Range and pattern matching.

Easy Project

Mini project: Turn this lesson into a real-world query artifact by writing one clean business report query and validating output quality.

IN, BETWEEN, LIKE — concise filtering

These operators clean up common patterns that would otherwise require many OR conditions.

IN — match a list of values

-- Instead of: WHERE department_id = 60 OR department_id = 80 OR department_id = 90
SELECT first_name, department_id
FROM employees
WHERE department_id IN (60, 80, 90);

NOT IN excludes the listed values:

WHERE department_id NOT IN (10, 20)

Caution: NOT IN returns no rows if the list contains a NULL. Use NOT EXISTS or IS NOT NULL guards when NULL is possible.

BETWEEN — inclusive range check

-- Products priced 30 to 80 (both endpoints included)
SELECT name, price
FROM products
WHERE price BETWEEN 30 AND 80;

Equivalent to price >= 30 AND price <= 80.

LIKE — pattern matching

% matches any sequence of characters. _ matches exactly one character.

-- Last names starting with 'K'
SELECT first_name, last_name
FROM employees
WHERE last_name LIKE 'K%';

-- Exactly 5-character last names
WHERE last_name LIKE '_____';

ILIKE — case-insensitive LIKE (PostgreSQL extension)
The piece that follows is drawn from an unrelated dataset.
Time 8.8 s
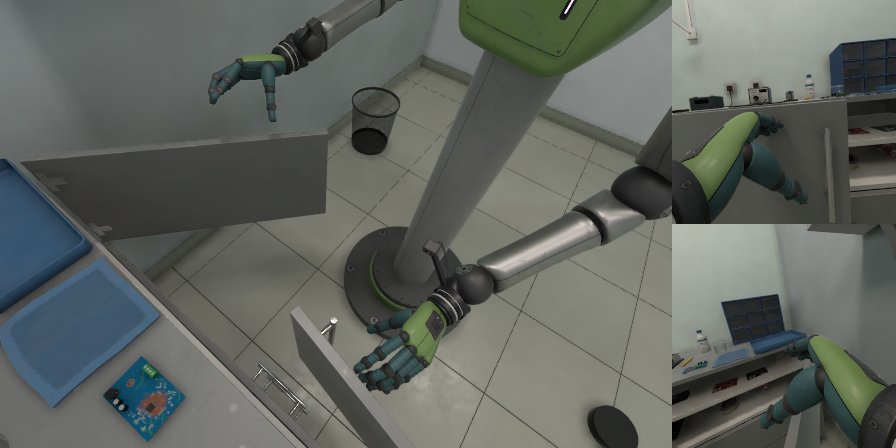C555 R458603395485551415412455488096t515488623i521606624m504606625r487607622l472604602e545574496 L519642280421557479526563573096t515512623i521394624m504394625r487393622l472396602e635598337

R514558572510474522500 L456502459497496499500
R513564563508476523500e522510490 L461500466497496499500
WHERE last_name ILIKE 'k%'   -- matches King, king, KING

Tips

  • BETWEEN works on dates too: WHERE hire_date BETWEEN '2000-01-01' AND '2010-12-31'.
  • LIKE patterns with a leading % (e.g., '%king') cannot use an index — they force a full scan.
  • For large string searches, consider pg_trgm or full-text search.

Learning context

This lesson is part of Filtering & Logic. Focus on the core idea in IN, BETWEEN, LIKE, then validate with deliberate practice.

What to master

  • Understand clause order and intent
  • Write deterministic result queries
  • Use clear aliases and readable structure

Common mistakes

  • Skipping ORDER BY in final outputs
  • Using joins before validating base rows
  • Not checking row counts after changes

High-level strategy

  • Start simple, then layer complexity
  • Run often and compare expected shape
  • Refactor with CTEs when logic grows

Task ladder

  1. Baseline query: get a correct first output.
  2. Add one complication: edge case, join, filter, or ranking rule.
  3. Re-run and refine until output is stable and explainable.

Transparent data checks

  • Check row count before and after each major clause.
  • Validate one manual sample row for correctness.
  • Confirm final ordering and column naming for trust.

Retention loop

  • Run the solution once.
  • Rewrite from memory with one variation.
  • Explain the logic in plain English in one sentence.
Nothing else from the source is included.